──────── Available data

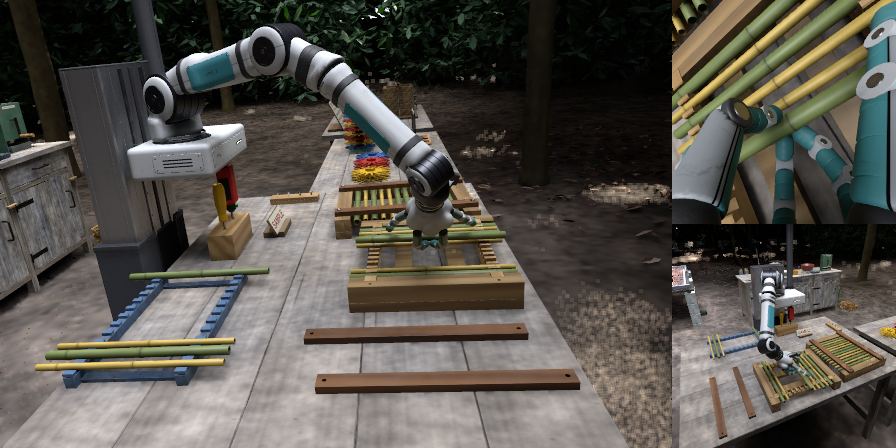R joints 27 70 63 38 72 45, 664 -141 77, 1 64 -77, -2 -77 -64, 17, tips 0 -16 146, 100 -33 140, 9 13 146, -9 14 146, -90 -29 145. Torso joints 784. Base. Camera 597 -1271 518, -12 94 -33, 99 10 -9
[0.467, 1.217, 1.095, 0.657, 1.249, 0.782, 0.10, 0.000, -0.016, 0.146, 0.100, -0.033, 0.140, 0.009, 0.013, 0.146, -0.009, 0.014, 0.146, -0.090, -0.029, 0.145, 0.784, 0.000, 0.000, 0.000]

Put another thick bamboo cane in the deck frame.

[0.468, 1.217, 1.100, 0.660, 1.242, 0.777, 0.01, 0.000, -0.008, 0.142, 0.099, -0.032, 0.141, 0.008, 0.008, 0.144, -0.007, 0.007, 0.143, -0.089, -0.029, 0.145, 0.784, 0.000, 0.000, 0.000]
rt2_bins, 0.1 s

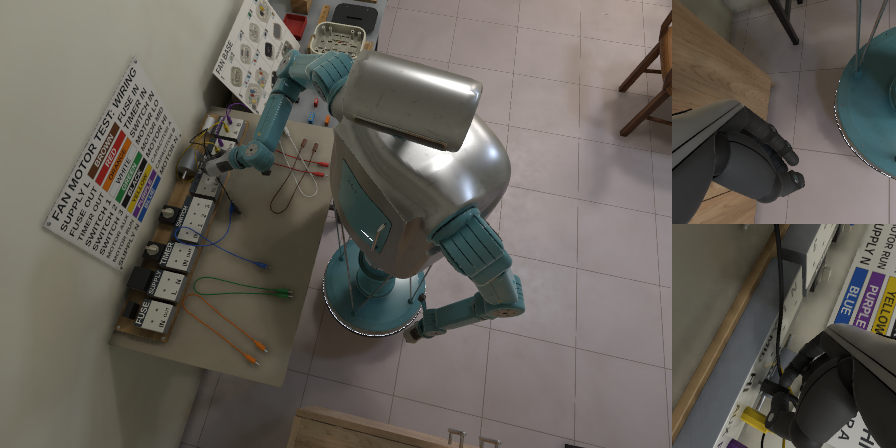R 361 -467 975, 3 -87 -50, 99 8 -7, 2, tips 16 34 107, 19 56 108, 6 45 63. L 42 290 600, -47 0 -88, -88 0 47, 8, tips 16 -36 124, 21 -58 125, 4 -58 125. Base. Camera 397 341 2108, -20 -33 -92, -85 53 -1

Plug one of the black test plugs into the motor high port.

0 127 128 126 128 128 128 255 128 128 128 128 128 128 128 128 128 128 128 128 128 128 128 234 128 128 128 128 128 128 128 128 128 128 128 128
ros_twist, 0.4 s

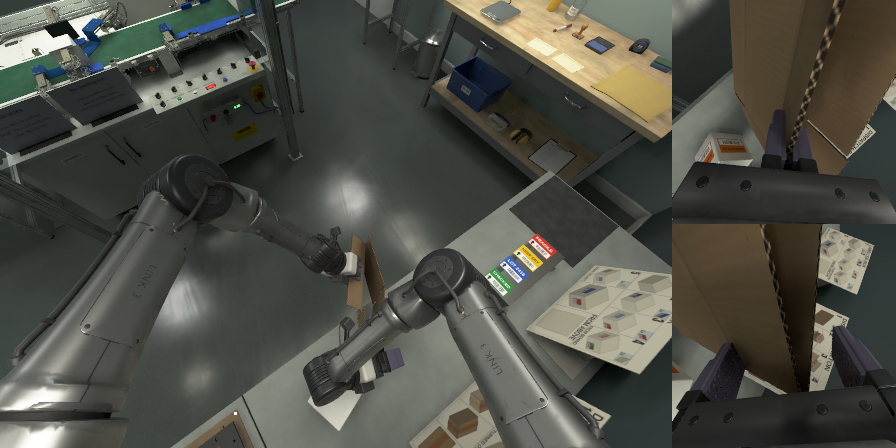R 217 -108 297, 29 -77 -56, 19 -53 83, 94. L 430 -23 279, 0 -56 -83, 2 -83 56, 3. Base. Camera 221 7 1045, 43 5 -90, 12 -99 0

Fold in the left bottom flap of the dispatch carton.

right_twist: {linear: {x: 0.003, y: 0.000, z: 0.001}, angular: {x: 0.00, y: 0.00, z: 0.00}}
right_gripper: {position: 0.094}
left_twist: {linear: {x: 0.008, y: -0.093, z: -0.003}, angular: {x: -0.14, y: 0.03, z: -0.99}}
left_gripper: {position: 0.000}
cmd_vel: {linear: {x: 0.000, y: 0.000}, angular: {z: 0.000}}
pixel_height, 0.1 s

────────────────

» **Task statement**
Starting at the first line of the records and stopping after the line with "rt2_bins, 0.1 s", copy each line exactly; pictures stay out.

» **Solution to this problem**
R joints 27 70 63 38 72 45, 664 -141 77, 1 64 -77, -2 -77 -64, 17, tips 0 -16 146, 100 -33 140, 9 13 146, -9 14 146, -90 -29 145. Torso joints 784. Base. Camera 597 -1271 518, -12 94 -33, 99 10 -9
[0.467, 1.217, 1.095, 0.657, 1.249, 0.782, 0.10, 0.000, -0.016, 0.146, 0.100, -0.033, 0.140, 0.009, 0.013, 0.146, -0.009, 0.014, 0.146, -0.090, -0.029, 0.145, 0.784, 0.000, 0.000, 0.000]

Put another thick bamboo cane in the deck frame.

[0.468, 1.217, 1.100, 0.660, 1.242, 0.777, 0.01, 0.000, -0.008, 0.142, 0.099, -0.032, 0.141, 0.008, 0.008, 0.144, -0.007, 0.007, 0.143, -0.089, -0.029, 0.145, 0.784, 0.000, 0.000, 0.000]
rt2_bins, 0.1 s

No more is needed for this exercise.